Pihak promotor memprediksi deretan turis luar negeri tersebut berasal dari Malaysia, Singapura, Amerika Serikat, Australia, Hong Kong, Jepang, Inggris, Jerman, Vietnam, hingga Selandia Baru.
Mereka dijadwalkan terbang ke Jakarta demi menyaksikan pertunjukan musisi asal AS yang sebelumnya dikenal dengan nama Kanye West tersebut.
Tingginya daya tarik pertunjukan ini sudah terlihat sejak hari pertama penjualan tiket. Kala itu, sebanyak 52,8 persen tiket langsung ludes dipesan oleh para penikmat musik dari 73 negara.

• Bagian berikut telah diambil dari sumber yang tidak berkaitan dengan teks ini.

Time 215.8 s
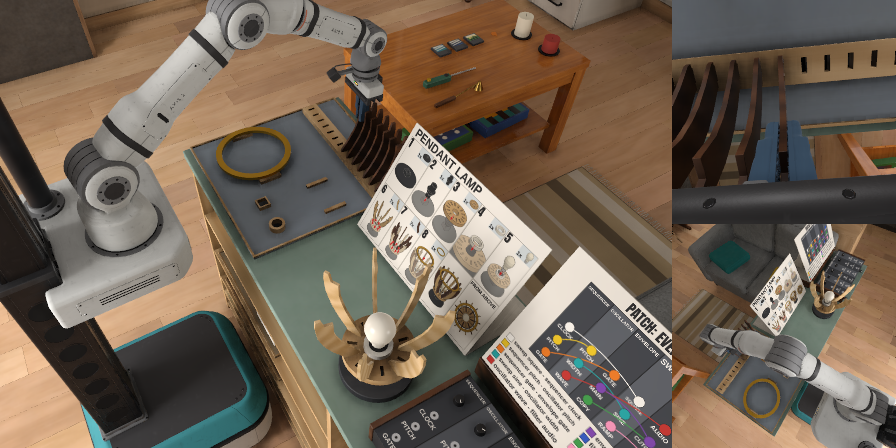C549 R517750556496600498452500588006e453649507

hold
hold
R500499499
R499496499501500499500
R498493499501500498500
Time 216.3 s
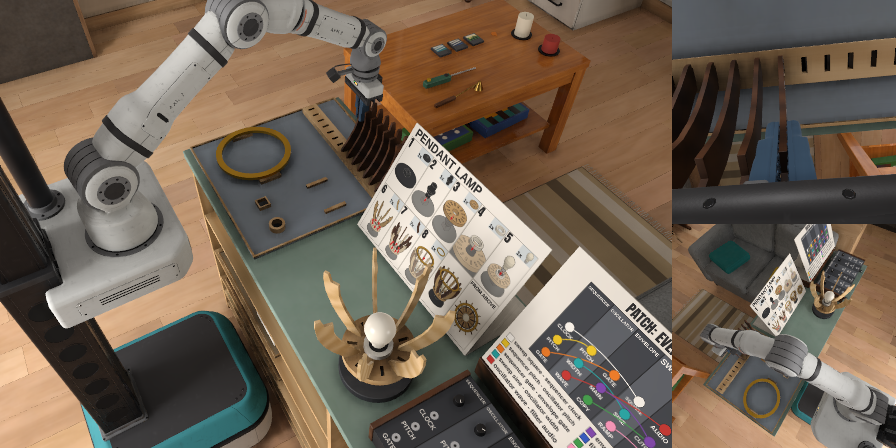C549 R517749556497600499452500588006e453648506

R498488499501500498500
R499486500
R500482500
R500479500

Dampak Ekonomi Bagi Jakarta
Selain menarik jumlah massa, konser YE di Jakarta juga diyakini mampu memicu dampak ekonomi positif bagi deretan sektor usaha di Jakarta, mulai dari bisnis kuliner, penginapan, hingga moda transportasi.Gubernur DKI Jakarta, Pramono Anung Wibowo, menyampaikan apresiasinya atas terpilihnya Jakarta sebagai tuan rumah konser YE.

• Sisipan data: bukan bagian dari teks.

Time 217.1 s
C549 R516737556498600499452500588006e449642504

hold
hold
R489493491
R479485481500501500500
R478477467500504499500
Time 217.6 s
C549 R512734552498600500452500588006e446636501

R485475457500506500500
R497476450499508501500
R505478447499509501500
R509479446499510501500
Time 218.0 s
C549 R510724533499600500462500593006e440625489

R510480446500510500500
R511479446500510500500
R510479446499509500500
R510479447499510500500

"Ini adalah momen yang sangat membanggakan. Karena konser besar, baik di Asia Tenggara maupun Oseania, dipilih ada di Jakarta. Kalau kita tidak memanfaatkan momentum ini sebaik-baiknya, kita sendiri yang rugi," ujar Pramono Anung.
Ia mengaku terkejut dengan tingginya angka penonton dari luar negeri yang akan datang ke Jakarta untuk menonton konser YE.
"Yang menggembirakan adalah, saya juga kaget, penggemarnya itu dari seluruh dunia. Bahkan terbanyak yang membeli tiket kalau dari luar itu dari Australia," tutur Pramono.
Pengamanan dan Koordinasi Acara
Pada kesempatan itu, ia menegaskan komitmen Pemerintah Provinsi DKI Jakarta untuk mengawal dan menyukseskan agenda tersebut agar berlangsung tertib dan aman.Langkah antisipasi ekstra dinilai krusial mengingat jadwal konser bertepatan dengan ajang Jakarta Running Festival yang diperkirakan bakal menyedot hingga 35.000 peserta.
"Kita akan atur transportasi yang memudahkan bagi penonton. Sebab, kalau tidak, pasti ada yang terganggu, apakah maratonnya atau konsernya. Sehingga nanti kami akan bantu," ucap Pramono.